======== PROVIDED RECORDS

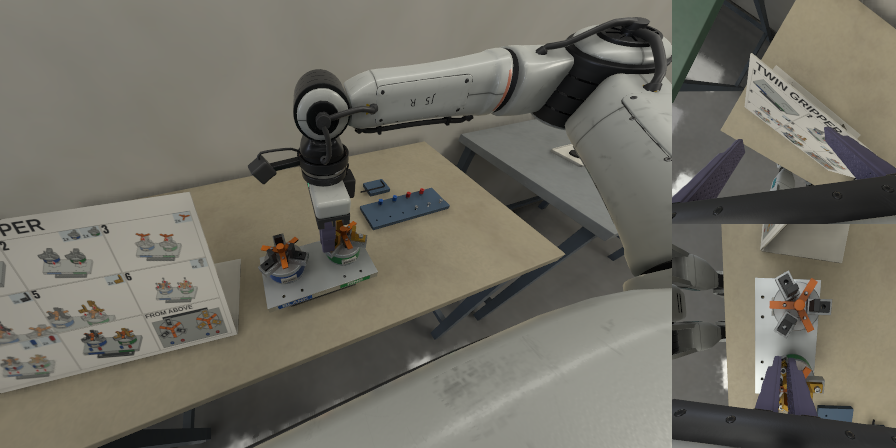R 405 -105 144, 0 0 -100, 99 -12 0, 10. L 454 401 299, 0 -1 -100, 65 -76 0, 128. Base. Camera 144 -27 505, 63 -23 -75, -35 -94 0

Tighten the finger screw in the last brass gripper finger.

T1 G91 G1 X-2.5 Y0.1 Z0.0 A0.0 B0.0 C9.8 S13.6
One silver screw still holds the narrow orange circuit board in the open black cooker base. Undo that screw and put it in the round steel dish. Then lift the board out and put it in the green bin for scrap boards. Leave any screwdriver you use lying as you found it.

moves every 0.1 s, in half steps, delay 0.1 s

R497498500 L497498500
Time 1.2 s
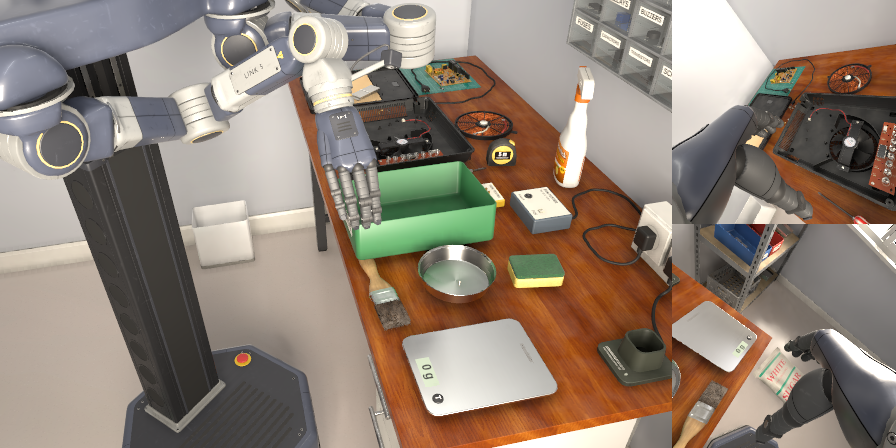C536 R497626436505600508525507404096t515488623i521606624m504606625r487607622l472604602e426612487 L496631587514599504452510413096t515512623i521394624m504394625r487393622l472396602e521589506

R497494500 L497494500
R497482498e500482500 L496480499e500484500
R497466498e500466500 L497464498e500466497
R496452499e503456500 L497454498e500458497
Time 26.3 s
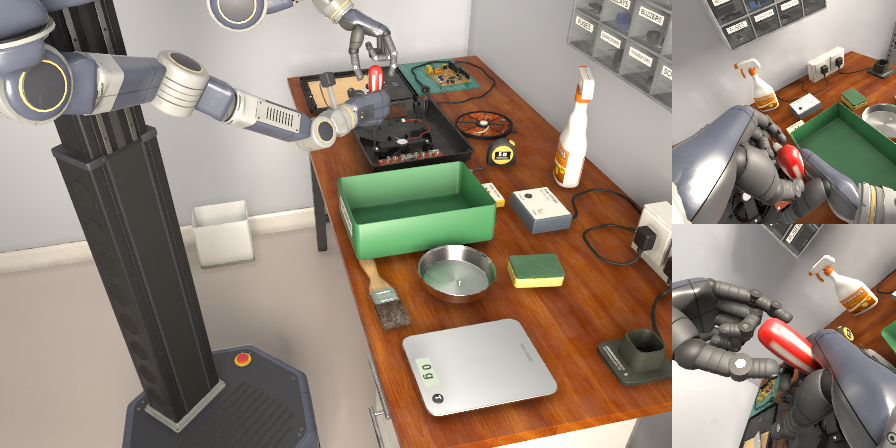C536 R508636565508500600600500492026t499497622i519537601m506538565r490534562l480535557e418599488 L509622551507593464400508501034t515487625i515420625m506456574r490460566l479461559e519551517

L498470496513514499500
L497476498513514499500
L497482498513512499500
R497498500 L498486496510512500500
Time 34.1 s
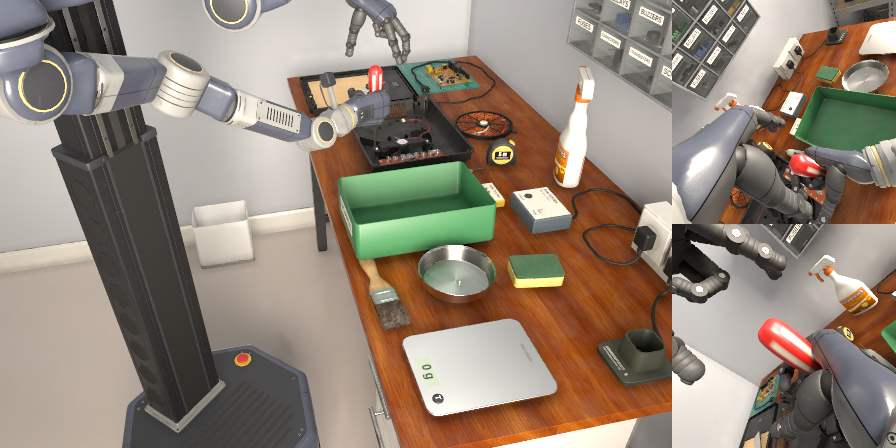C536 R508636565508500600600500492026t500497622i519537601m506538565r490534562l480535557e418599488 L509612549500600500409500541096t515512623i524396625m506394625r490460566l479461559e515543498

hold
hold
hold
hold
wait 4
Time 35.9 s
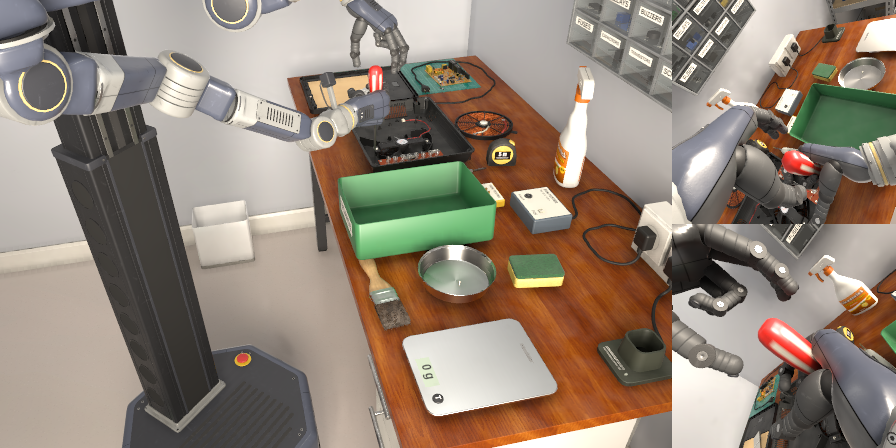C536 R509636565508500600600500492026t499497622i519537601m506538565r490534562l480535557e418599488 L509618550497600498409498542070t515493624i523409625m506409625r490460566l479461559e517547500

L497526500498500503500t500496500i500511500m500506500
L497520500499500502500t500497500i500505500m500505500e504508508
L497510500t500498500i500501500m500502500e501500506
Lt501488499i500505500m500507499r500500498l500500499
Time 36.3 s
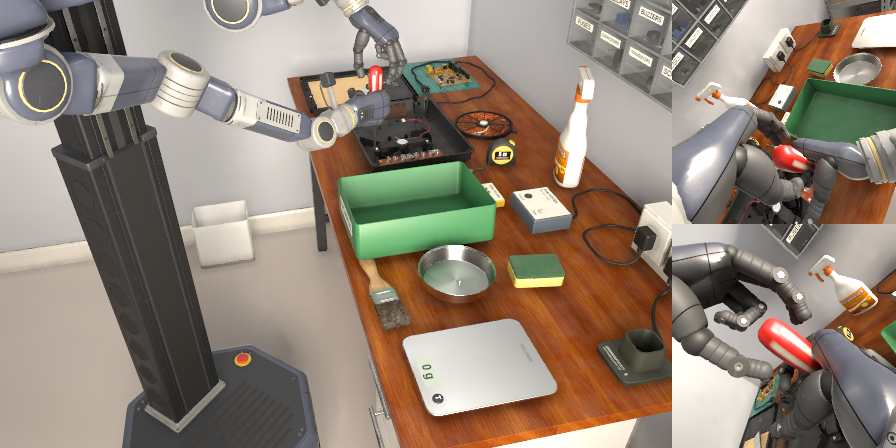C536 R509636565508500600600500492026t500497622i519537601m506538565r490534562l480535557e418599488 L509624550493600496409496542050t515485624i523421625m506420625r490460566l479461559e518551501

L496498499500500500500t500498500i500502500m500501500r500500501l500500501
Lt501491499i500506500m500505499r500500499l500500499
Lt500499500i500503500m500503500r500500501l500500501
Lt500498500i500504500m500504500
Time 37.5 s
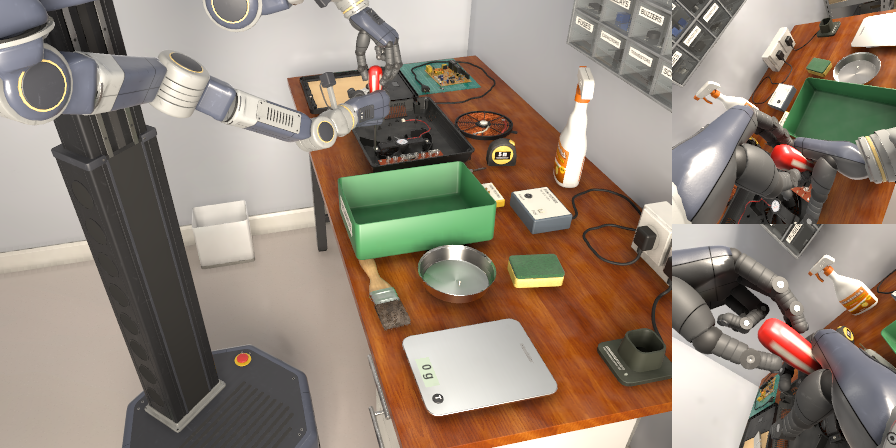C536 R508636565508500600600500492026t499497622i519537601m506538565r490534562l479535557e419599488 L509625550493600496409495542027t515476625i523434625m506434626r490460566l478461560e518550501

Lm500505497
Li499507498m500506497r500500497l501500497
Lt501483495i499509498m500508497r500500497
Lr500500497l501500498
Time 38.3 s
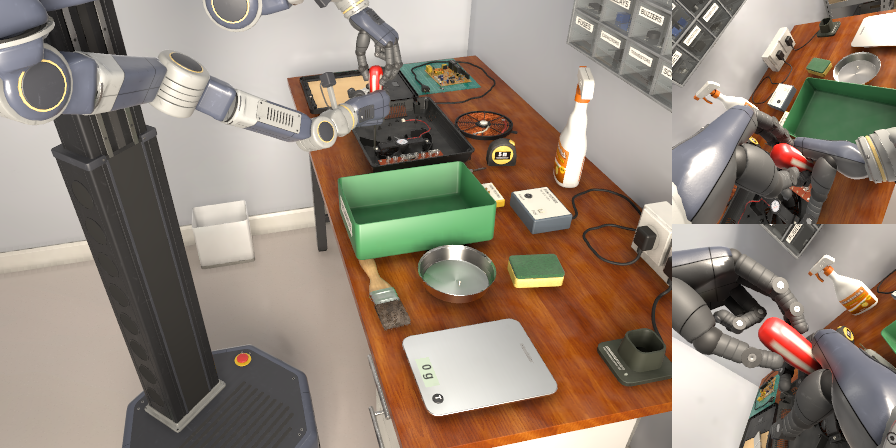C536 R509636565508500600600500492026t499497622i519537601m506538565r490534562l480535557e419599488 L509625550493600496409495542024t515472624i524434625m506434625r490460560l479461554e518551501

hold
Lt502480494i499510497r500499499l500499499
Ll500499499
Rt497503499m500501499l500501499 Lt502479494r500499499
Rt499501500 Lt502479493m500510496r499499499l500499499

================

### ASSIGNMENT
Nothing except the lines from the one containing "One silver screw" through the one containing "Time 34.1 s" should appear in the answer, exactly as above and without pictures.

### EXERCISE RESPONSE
One silver screw still holds the narrow orange circuit board in the open black cooker base. Undo that screw and put it in the round steel dish. Then lift the board out and put it in the green bin for scrap boards. Leave any screwdriver you use lying as you found it.

moves every 0.1 s, in half steps, delay 0.1 s

R497498500 L497498500
Time 1.2 s
C536 R497626436505600508525507404096t515488623i521606624m504606625r487607622l472604602e426612487 L496631587514599504452510413096t515512623i521394624m504394625r487393622l472396602e521589506

R497494500 L497494500
R497482498e500482500 L496480499e500484500
R497466498e500466500 L497464498e500466497
R496452499e503456500 L497454498e500458497
Time 26.3 s
C536 R508636565508500600600500492026t499497622i519537601m506538565r490534562l480535557e418599488 L509622551507593464400508501034t515487625i515420625m506456574r490460566l479461559e519551517

L498470496513514499500
L497476498513514499500
L497482498513512499500
R497498500 L498486496510512500500
Time 34.1 s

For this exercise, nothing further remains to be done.